Sandra Kweder, MD, deputy director of the Office of New Drugs at FDA's Center for Drug Evaluation and Research said during yesterday's conference call that "some, but not all these patches contain aluminum or other metal" the consequences of which are that the patch could end up "conducting electricity and generating enough heat to cause a skin burn." She noted that "even a patch that is clear ... may have a very small amount of metal that could overheat."

Kweder noted that the agency has "only a few reports" of such incidents, characterizing the resulting burns as akin to "bad sunburns." FDA is looking at how to approach the use of a warning label on a patch product, but has only started on the effort and has yet to determine whether the warning would go directly on the patch or on the product's package.

"Most MRI facilities ask patients to remove patches, but it may not be [a] uniform practice," Kweder noted.

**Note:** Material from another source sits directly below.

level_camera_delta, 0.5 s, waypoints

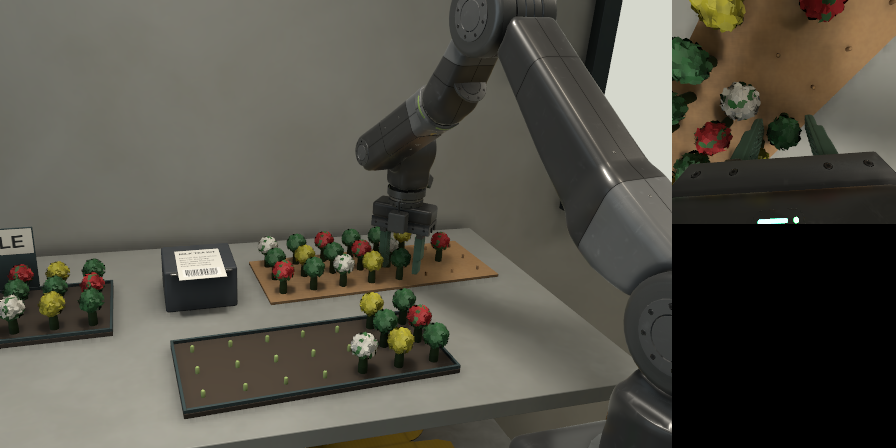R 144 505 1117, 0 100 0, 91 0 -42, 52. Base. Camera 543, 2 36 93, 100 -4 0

In response to a question about whether the agency could require that radiology technicians ask patients about patches, she said "we don't have any jurisdiction," but noted that the American College of Radiology (Reston, Virginia) "already has guidelines that recommend technicians ask about patches." Kweder said "we will be working with them and other stakeholders" to get the word out.

Brain cancer more common in Northeast

The prevailing view of higher education is that the northeastern U.S. has the highest percentage of adults with a college diploma, so it may strike one as ironic that a recent report by the Agency for Healthcare Research and Quality indicates that this region appears to be the home of the highest rates of brain cancer in the nation.

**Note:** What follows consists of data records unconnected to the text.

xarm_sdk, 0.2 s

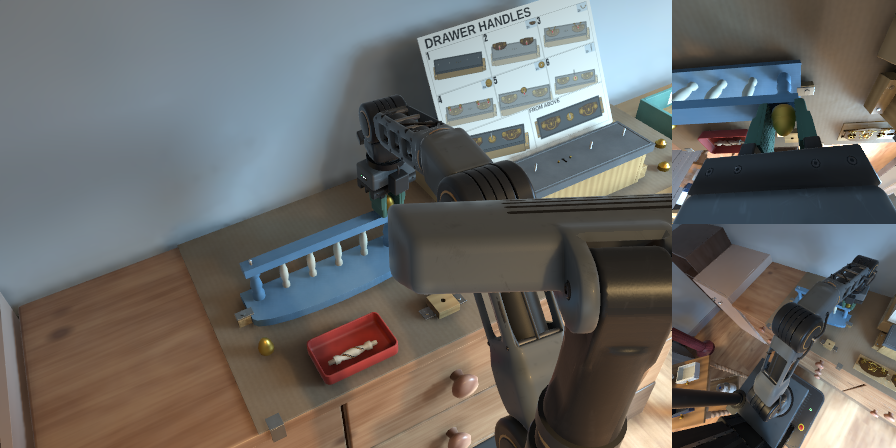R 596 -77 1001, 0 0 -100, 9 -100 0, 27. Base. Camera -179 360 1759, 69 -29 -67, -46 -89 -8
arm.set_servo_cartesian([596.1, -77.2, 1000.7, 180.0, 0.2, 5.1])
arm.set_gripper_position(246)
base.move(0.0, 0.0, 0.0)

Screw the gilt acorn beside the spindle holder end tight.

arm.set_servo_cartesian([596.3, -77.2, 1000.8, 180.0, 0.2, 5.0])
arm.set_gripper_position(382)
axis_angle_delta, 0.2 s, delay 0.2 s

According to a statement published along with the statistical brief for the agency's Hospital Cost and Utilization Project (HCUP), those living in the Northeast "are one-third more likely than those in the South or West to be hospitalized for treatment of brain cancer or to have brain cancer when they are hospitalized for another illness or complication." The rate of hospitalization in the Northeast in 2006 was about 30 for each 100,000 residents, substantially higher than the 25 per 100,000 in the Midwest and the 23 per 100,000 in the South.

However, the statement's dark cloud was accompanied by the silver lining of news that "nationally, the hospitalization rate for brain cancer remained stable since 1995 roughly about 35,000 hospital stays a year." This number presumably deals with initial diagnoses, given that the statement also notes that another 38,000 admissions were chalked up to brain cancer, "mostly for chemotherapy or radiotherapy to continue treatment, or for convulsions, pneumonia or other complication from the disease." This number, according to AHRQ, is up 18% since 1995.

As one might guess, the disease is somewhat selective by sex. Among those over the age of 65, men were 62% more likely than women to end up in the hospital primarily for brain cancer, and 55% more likely as a secondary diagnosis. AHRQ also notes that 4.4% of patients admitted for brain cancer died in the hospital, down from 6.2% in 1995, but the HCUP report does not include numbers on the destinations of those patients upon discharge.